After recently finishing J.R.R. Tolkien’s The Hobbit, I wanted to dive further into Tolkien’s world by trying my hand at text mining the book in R. Without any previous text mining experience or goals for the project, I decided to do what any reasonable person would do and I looked to the internet for help. After reading a text mining with R e-book, this R-Bloggers Metallica lyric analysis post, and this Data Camp text mining blog post, I had some idea of what I wanted to do. I think in the end the analysis went well enough, if not a little bit long, but you be the judge.
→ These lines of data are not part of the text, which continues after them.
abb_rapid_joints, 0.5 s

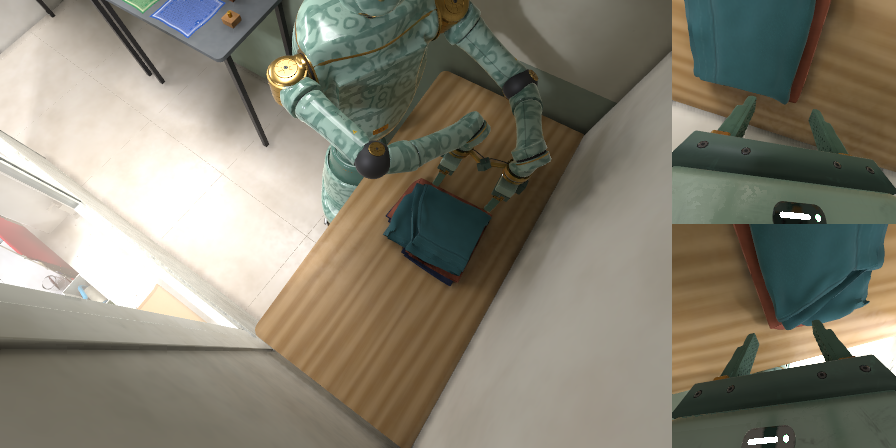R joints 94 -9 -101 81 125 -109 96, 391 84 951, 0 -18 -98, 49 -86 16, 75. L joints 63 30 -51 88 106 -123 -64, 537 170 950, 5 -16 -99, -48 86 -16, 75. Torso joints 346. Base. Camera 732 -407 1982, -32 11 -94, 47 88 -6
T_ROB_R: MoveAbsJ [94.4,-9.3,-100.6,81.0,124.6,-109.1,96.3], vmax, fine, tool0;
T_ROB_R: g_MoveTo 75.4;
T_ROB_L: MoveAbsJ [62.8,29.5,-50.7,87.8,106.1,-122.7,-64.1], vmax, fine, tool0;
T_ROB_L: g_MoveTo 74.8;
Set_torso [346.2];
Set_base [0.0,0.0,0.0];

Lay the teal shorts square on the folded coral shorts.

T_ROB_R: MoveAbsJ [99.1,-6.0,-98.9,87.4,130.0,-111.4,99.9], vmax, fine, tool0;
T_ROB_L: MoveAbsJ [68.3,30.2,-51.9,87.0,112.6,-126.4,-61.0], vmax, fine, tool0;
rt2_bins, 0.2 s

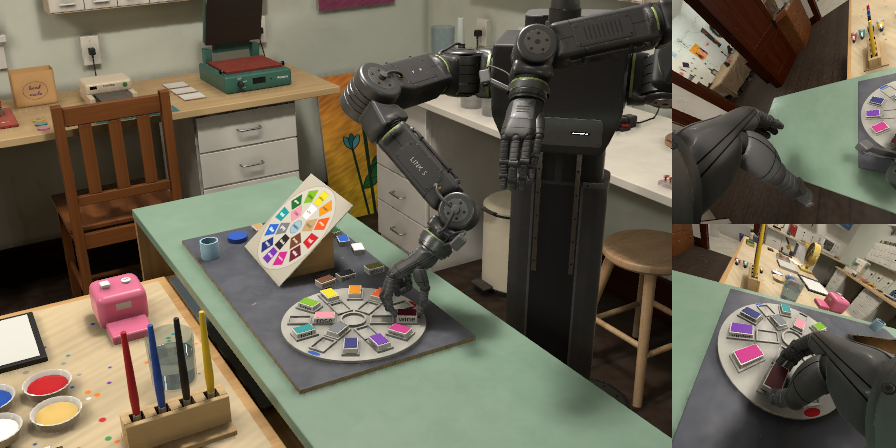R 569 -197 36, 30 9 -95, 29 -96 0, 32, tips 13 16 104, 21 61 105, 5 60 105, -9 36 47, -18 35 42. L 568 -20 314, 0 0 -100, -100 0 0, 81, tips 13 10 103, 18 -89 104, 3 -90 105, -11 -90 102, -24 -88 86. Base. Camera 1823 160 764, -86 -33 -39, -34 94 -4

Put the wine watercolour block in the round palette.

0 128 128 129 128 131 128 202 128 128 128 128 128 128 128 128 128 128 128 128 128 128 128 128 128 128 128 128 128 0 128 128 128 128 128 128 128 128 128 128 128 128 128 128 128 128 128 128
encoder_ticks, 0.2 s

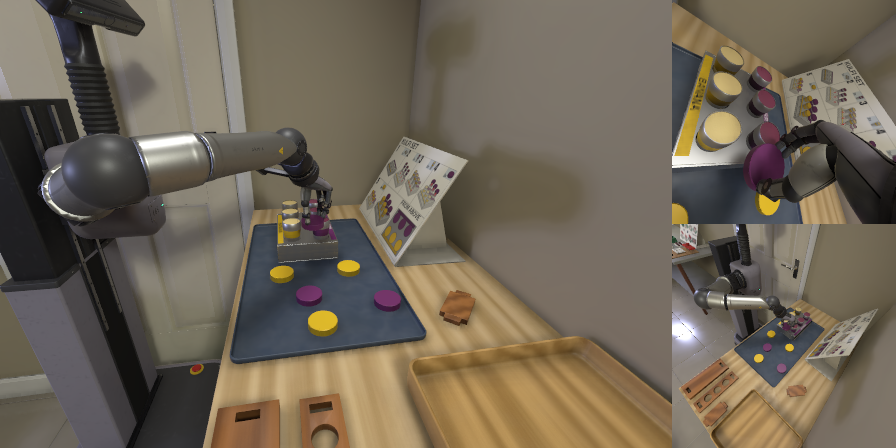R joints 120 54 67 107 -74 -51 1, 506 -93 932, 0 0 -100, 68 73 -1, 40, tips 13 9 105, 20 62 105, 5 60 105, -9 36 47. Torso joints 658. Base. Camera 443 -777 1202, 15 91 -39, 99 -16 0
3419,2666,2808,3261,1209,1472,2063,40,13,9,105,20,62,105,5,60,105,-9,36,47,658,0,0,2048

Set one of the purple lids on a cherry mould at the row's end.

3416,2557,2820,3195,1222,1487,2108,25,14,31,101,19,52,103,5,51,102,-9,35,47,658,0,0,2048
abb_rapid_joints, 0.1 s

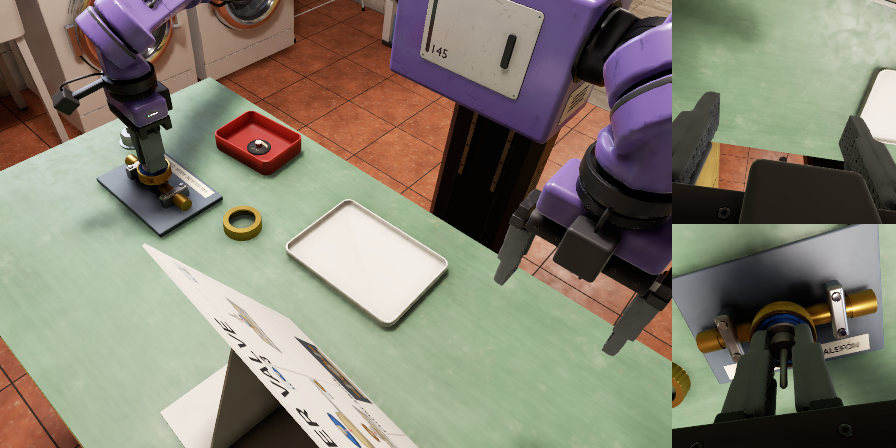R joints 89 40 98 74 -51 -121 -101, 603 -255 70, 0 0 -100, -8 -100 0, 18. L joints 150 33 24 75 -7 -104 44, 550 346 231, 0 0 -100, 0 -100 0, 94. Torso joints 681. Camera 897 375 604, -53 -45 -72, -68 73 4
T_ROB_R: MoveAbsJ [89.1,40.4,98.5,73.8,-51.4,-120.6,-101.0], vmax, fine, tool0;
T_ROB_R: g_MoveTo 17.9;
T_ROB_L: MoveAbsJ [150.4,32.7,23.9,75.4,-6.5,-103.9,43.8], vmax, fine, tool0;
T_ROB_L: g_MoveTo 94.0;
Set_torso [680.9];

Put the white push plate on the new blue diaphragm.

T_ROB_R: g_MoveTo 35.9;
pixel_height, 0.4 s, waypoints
This text project is broken into three parts – a traditional word frequency analysis, a character analysis, and a sentiment analysis. Here is the copy of the hobbit that I’m using if you want to follow along. Without further ado – here’s hobbits.
Load Libraries
library('tidyverse') # used for EVERYTHING
library('stringr') # used for string (text) manipulation
library('tidytext') # used for text mining
library('wordcloud') # used for creating cool text visualizations
Load Data
the_hobbit <- as.tibble(read_file("input/hobbit_body.txt"))
Tidy Data
tidy_hobbit <- the_hobbit %>% # copy the_hobbit text into tidy_hobbit
unnest_tokens(word, value) %>% # each word is given a cell in tibble
anti_join(stop_words) # take out meaningless words like a, to, and it
View Data
head(the_hobbit)
## # A tibble: 1 x 1
## value
## <chr>
## 1 "Chapter I \r\rAN UNEXPECTED PARTY \r\rIn a hole in the ground there li…
head(tidy_hobbit)
## # A tibble: 6 x 1
## word
## <chr>
## 1 chapter
## 2 unexpected
## 3 party
## 4 hole
## 5 ground
## 6 lived
A quick note: I cleaned up the hobbit text to start at Chapter 1 and end the finish of the last chapter before I saved it as an input file. head(the_hobbit) reveals a 1x1 table with the entire novel stored as a single string in the tibble. This formatting has some uses so I’ll keep a copy of it, but the transformed text, tidy_hobbit is even more useful.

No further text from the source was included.